Na marginesie - operatorzy satelitów dostają bardziej szczegółowe informacje o położeniu niż publikuje taki spacetrack, zespół ArduSata zapewne wiedziałby więcej. Czy mogli by się taką wiedzą podzielić? Czy też ITAR, albo co...
Napiszę jeszcze, że nie mam jakiegoś wielkiego doświadczenia w programowaniu mikroprocesorów, a w programowaniu płytek arduino nie mam żadnego. Ale z tych doświadczeń które mam mogę stwierdzić że takie projekty, zwłaszcza w dziedzinie space, kiedy bardzo ważne jest by program działał niezawodnie "za pierwszym razem" to zawsze znacznie większe przedsięwzięcie niż się na początku wydaje.

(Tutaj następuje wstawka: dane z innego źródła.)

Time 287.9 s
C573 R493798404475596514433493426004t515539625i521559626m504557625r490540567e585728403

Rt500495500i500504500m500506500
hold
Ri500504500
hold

Dlatego myślę, że trzeba od początku sobie zdawać sprawę że jak będziemy robić kilka ambitnych projektów naraz to może nic z tego nie wyjść. Do tego trzeba masę czasu poświęcić na testowanie oprogramowania, co też zajmuje bardzo dużo czasu, a do tego trzeba wiedzieć jak się do tego zabrać.
Tu się pojawia też kwestia tego co zostanie udostępnione, gołe arduino czy jakiś tam front-end. Przy tym drugim zapewne można by sobie pozwolić na więcej.
Jak widzisz wlasny zespol?
Chcac nie chcąc dołączam się do pytania.
Tak myślę czy nie przyda się nam czasem jakaś szybsza forma komunikacji? Można by się zmawiać na jakieś wideo-konferencje .
Ech, tam windows, tutaj już widzę kamera, mikrofon, pewnie jeszcze jakieś zakupy będą... Drogi ten ArduSat.